С каждым днем я чувствую, как сдают нервы. Внутри часами все будто дрожит. Кажется порой, что схожу с ума. А терпения с каждым днем надо все больше.

Когда выпью, меня тянет куда-то пойти обязательно, пойти прочь из хаты, а идти почти некуда. Да и никому не имею права показать, что сдаю. Для здешних немногих товарищей я в какой-то степени пример, и я говорю: «Терпение, друзья!» И не имею права их сбить с толку, раскрывшись перед ними. 7 декабря 1942 г.»[7].

«Из Умани привезли газету «Заря», берлинское издание для военнопленных. Сколько провокационной чуши! Прочитаешь такую – и становится противно за людей. И появляется отвращение ко всем высоким словам. Все относительно. Подлость называется «благородством», предательство — «патриотизмом», сволочи — «мучениками». Только крепкий желудок способен переварить такие камни. Для крепких они даже полезны: делают злее. А обыкновенные люди... Их отравляет такая штука. На это и расчет.

Надо, обязательно надо противоядие. Нужны газеты, листовки, брошюры — в каждую хату. Вот это и должно быть моим делом. 12 января 1943 г.»[8].

«Вчера впервые за все время оккупации видел советскую газету. Бывало, иногда я мечтал, как бы увидеть «Правду». И думал, чего доброго, разревусь. Вчера Мария пришла из Колодистого. Когда мы со стариком вошли в хату:

— У меня кое-что есть. Советская газета. Правда, старая: за 29 грудня 1942 года.

…«В крови и пепле лежит Украина», «немцы превратили Украину в чертово пекло, которое они называют «новым строем». Говорится, что только за восемь месяцев было расстреляно на Украине два миллиона мирного населения. Приводятся полные списки сожженных немцами сел. «Украина клокочет гневом».

И все же. Слишком официально. Слишком по шаблону. И мелко. Перечисление, а не раскрытие фактов. Фразы. А гнев в фразах не клокочет. Слова жидки. Они те же, такие же, ибо люди, что пишут, не прошли сами через чертово пекло. И они видят статистику, а не жизнь, как видим ее мы. И я понял, что чертовски нужен там и чертовски нужны мои слова. Мои мысли. Черт возьми, почему я здесь! 18 апреля 1943 г.»[9].
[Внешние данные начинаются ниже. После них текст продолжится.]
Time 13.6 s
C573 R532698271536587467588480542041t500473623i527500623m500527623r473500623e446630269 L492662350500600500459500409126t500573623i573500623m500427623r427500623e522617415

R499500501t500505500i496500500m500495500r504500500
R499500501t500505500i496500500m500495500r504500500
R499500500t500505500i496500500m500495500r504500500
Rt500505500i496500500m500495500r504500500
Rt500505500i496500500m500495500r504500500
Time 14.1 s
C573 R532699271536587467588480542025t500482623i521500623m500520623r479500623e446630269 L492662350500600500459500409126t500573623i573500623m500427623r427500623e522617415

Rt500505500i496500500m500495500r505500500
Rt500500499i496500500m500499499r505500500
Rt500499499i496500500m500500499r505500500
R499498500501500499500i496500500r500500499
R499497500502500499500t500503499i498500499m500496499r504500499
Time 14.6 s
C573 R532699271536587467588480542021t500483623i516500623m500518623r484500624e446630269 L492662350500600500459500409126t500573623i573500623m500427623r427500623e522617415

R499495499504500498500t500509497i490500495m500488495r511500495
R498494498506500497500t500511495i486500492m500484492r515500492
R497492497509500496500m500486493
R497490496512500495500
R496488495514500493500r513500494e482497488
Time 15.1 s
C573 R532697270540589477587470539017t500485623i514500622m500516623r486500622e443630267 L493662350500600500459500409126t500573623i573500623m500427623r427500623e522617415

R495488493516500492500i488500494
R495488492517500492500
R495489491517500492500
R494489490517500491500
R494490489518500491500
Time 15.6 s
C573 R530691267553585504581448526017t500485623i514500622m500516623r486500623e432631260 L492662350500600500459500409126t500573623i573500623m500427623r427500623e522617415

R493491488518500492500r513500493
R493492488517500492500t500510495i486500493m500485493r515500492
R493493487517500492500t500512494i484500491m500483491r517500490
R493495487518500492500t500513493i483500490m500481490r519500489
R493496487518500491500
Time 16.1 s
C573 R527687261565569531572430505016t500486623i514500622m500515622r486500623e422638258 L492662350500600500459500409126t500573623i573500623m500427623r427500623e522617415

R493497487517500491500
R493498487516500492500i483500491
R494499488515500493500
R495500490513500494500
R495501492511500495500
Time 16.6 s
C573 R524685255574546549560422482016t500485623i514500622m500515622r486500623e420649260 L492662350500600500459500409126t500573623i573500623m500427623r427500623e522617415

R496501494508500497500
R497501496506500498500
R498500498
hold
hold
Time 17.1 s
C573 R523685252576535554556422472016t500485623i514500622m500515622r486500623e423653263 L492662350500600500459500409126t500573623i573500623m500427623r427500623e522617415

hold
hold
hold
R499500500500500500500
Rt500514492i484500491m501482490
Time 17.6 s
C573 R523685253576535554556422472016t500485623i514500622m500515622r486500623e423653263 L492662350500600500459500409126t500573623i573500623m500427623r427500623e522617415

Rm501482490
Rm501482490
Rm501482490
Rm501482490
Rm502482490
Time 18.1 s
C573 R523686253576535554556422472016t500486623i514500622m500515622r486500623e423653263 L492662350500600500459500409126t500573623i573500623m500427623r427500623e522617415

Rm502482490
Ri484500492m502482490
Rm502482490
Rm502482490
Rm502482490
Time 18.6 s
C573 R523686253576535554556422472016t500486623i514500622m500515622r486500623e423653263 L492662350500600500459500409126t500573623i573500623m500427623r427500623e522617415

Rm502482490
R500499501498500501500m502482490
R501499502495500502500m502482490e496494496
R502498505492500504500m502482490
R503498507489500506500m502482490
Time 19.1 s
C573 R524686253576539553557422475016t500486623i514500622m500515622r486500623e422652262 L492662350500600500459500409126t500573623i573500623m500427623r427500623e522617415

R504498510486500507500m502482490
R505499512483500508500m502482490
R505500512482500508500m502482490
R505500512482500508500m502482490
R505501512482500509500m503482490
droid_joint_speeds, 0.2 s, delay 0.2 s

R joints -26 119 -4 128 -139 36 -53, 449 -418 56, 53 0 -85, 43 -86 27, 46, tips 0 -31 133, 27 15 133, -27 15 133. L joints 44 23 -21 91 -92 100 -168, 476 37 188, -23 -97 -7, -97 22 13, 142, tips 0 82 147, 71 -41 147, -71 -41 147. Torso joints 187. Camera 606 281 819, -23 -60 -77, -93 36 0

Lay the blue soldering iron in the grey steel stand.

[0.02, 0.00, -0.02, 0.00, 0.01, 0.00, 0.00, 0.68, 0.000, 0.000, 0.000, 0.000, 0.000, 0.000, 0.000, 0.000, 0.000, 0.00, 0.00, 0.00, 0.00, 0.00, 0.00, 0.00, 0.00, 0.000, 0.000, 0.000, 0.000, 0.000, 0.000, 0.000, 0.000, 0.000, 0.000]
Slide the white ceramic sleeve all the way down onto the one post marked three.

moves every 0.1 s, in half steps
«Мы вступаем в опасный период. Но иначе нельзя. Бездействие вынести трудно. Грызет совесть. После долгих усилий Л. с товарищем — «доцентом» физиком — смонтировали приемник. «Доцент» Толя — великолепный радист. Он в армии был им. Но его пришлось долго обрабатывать. Из-за радио был расстрелян его ученик Артем. Его самого за найденные наушники в начале войны долго и жестоко пытали. Наконец он взялся. Монтировал в сарае у Л. Тот достал в Умани кучу обгорелых замков. Ремонтировал их. Купил фотоаппарат. Тоже возился. Все это там же в сарае. Служило маскировкой.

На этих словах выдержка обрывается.